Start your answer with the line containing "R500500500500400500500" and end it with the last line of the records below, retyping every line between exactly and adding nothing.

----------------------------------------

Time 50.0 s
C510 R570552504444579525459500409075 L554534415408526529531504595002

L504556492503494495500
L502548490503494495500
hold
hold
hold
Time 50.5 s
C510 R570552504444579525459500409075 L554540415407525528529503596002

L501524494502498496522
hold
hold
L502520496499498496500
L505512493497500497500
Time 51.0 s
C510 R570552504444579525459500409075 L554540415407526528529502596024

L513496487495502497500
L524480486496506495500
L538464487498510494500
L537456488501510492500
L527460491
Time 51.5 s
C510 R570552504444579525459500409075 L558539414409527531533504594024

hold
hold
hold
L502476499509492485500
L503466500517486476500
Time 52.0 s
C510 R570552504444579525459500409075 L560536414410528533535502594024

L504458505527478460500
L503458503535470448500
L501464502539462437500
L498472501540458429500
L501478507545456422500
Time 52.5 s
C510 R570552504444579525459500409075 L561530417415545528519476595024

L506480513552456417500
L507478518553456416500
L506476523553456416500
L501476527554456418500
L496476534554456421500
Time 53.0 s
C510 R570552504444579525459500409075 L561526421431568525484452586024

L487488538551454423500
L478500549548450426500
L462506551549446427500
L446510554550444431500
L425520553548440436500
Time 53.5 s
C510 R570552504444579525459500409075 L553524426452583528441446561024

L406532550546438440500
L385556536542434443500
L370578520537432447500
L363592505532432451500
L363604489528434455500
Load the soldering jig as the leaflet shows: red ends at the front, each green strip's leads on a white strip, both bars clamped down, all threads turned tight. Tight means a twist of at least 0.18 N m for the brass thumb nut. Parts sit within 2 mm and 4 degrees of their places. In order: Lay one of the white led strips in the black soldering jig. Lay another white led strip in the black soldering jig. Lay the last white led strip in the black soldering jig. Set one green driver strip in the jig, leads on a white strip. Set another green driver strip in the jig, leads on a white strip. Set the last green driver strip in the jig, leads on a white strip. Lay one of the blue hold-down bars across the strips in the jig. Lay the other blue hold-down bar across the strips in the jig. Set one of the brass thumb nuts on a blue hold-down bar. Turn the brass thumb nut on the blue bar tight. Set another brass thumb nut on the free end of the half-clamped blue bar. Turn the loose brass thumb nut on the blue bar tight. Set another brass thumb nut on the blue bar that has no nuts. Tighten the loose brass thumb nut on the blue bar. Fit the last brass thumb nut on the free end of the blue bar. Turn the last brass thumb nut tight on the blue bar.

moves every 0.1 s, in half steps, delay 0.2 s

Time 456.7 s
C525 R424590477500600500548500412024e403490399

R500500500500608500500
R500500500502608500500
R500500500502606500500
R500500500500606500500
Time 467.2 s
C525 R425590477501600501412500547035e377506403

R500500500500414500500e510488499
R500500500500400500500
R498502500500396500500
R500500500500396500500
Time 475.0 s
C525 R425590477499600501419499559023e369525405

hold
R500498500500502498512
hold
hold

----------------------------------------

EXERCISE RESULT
R500500500500400500500
R498502500500396500500
R500500500500396500500
Time 475.0 s
C525 R425590477499600501419499559023e369525405

hold
R500498500500502498512
hold
hold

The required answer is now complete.